Splitting out the tech
The BoE’s new CBDC unit, which is being overseen by Cunliffe, will be a dedicated division to lead both the central bank’s internal CBDC work and also its external engagement, including with other UK and international authorities.
The ‘CBDC Engagement Forum’, meanwhile, will see 20 to 30 members consider areas including the functional needs of CBDC users, the roles of public and private sectors in a CBDC system, financial and digital inclusion considerations, as well as data and privacy implications.

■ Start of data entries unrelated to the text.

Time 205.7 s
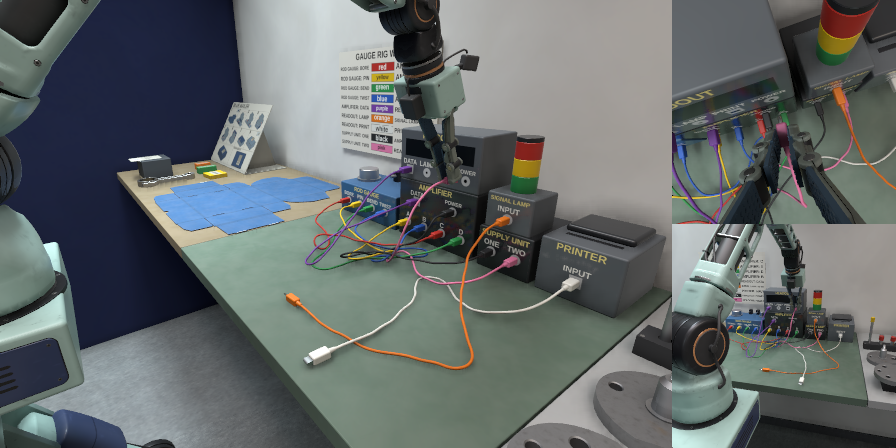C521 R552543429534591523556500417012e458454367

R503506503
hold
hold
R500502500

Interested members have until 14 May to apply and will be drawn from financial institutions, civil society, merchants, business users and consumers.
The ‘CBDC Technology Forum’ will contain about 20 members from financial institutions, tech companies, fintech companies, infrastructure providers and academia.

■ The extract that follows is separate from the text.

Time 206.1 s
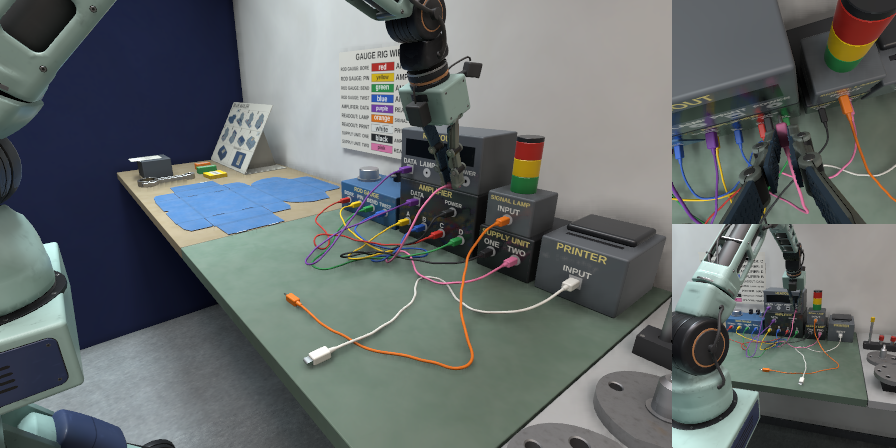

This group will consider issues including ledger design, point-of-sale hardware choices, ‘the user journey’, data security, API (application programming interface) standards and the implementation of specific functionality such as offline payments. The same deadline applies for membership applicants.
International caution
The BoE has over the past year been sharing perspectives on CBDC matters with the Bank of Canada, Bank of Japan, Sveriges Riksbank (Sweden) and the Swiss National Bank, as well as the European Central Bank (ECB) and BIS. Cunliffe himself addressed last month’s BIS Innovation Summit on the topic of CBDCs, albeit focused on cross-border payments and wholesale CBDCs – a wholesale CBDC is for financial institutions, as opposed to public use.
During the opening session of the same conference, US Federal Reserve chairman Jerome Powell, Deutsche Bundesbank president Jens Weidmann and BIS’s own general manager, Agustín Carstens, all adopted a cautious tone on CBDCs, urging against rushing their rollout.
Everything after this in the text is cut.